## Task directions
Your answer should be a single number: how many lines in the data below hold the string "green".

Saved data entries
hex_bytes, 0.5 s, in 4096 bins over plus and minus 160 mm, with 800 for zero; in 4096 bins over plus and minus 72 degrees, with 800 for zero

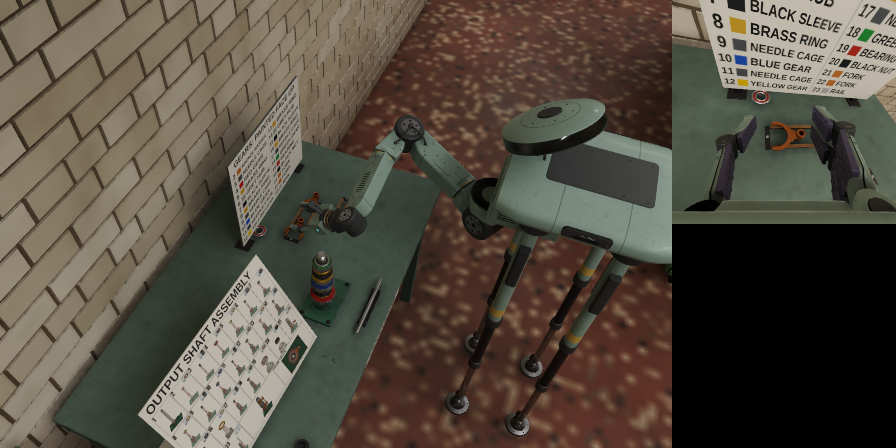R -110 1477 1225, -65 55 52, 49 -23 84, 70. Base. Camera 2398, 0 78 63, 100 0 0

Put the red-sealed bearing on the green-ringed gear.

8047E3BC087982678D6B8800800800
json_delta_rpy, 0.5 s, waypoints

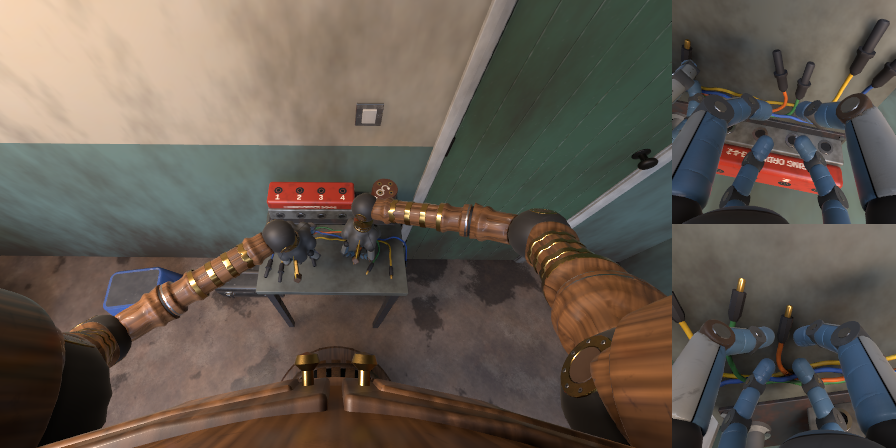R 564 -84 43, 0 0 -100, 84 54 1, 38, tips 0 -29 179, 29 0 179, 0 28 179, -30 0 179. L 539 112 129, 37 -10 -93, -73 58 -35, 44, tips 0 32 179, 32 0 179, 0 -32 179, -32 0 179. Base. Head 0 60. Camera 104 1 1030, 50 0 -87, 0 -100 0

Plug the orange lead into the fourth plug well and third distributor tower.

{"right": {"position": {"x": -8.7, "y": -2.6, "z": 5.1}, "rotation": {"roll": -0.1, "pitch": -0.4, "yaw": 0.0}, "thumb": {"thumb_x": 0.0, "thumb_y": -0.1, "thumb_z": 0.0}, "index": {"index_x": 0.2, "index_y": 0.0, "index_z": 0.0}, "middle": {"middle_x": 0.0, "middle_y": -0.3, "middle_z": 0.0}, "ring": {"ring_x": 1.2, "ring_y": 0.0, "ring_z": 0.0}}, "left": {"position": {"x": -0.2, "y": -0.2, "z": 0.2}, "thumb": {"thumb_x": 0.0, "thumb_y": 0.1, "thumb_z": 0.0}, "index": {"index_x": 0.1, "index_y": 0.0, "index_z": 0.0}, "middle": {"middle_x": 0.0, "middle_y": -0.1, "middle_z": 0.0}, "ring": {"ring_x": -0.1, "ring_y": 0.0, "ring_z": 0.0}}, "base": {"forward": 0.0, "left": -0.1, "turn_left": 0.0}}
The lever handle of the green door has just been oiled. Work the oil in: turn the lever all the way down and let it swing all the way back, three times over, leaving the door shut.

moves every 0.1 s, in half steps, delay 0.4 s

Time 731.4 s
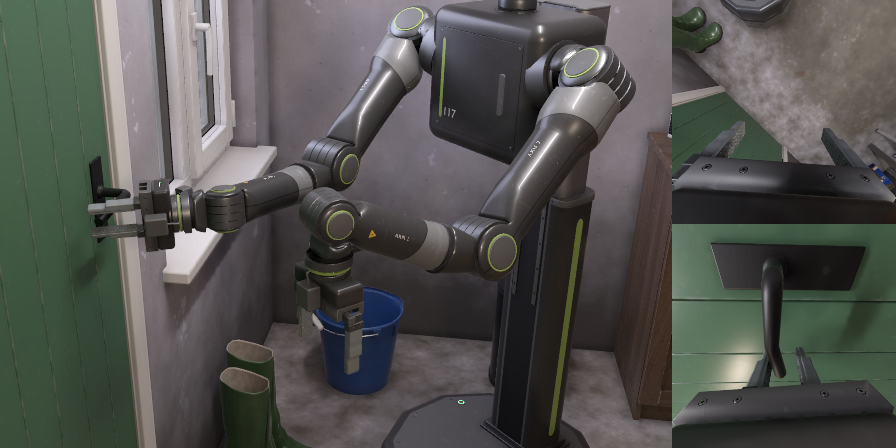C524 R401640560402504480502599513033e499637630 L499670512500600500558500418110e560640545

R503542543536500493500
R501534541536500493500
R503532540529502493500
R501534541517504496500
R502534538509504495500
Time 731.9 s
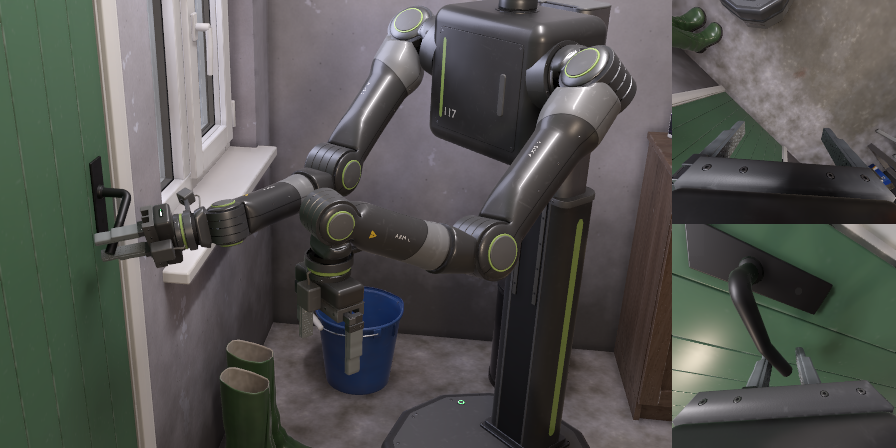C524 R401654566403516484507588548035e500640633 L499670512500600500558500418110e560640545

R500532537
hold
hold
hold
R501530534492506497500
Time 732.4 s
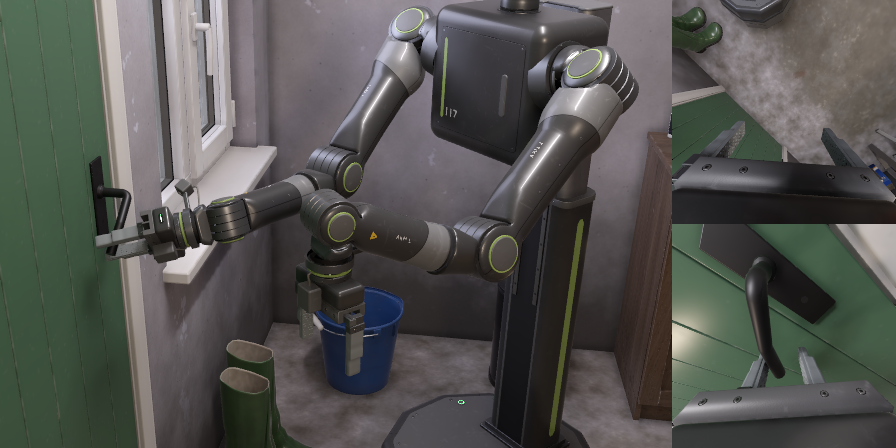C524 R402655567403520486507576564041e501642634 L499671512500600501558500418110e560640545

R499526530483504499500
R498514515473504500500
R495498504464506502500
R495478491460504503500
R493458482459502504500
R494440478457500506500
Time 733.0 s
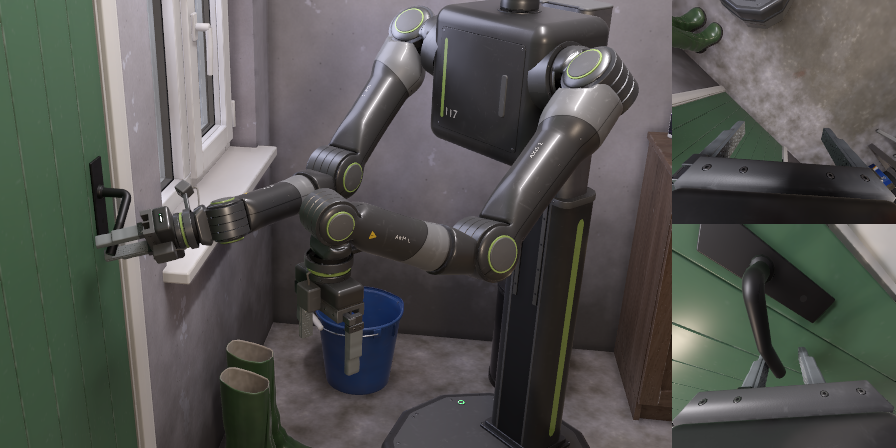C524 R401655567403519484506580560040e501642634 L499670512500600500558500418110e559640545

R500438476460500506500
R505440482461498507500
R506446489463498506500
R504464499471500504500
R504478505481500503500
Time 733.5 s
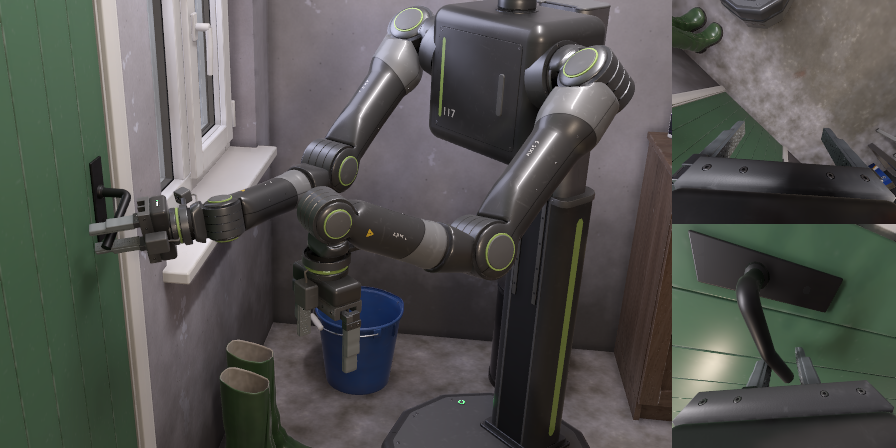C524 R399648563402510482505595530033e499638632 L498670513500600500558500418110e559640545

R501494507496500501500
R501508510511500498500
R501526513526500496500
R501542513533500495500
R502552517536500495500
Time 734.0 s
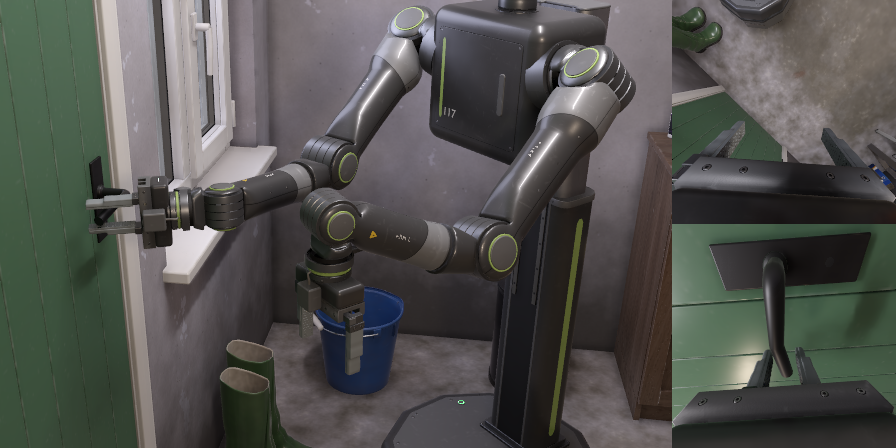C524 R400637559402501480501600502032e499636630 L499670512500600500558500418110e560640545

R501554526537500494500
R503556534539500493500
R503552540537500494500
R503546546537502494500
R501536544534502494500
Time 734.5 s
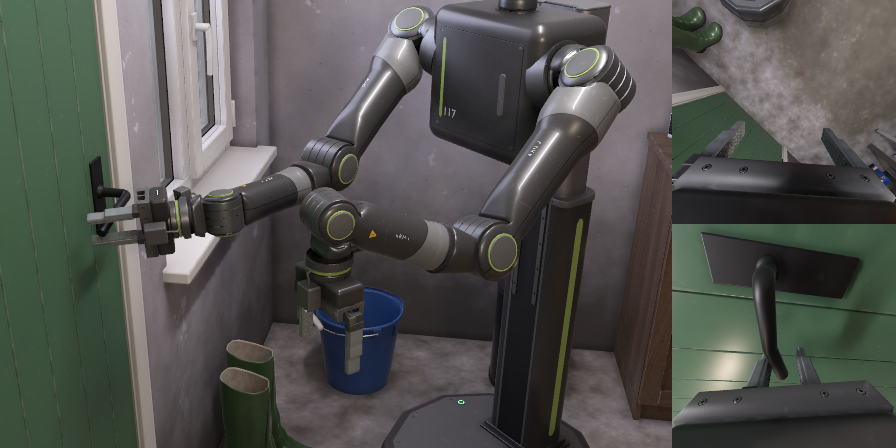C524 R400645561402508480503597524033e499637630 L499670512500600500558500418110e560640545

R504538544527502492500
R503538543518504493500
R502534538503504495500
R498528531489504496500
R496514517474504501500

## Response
2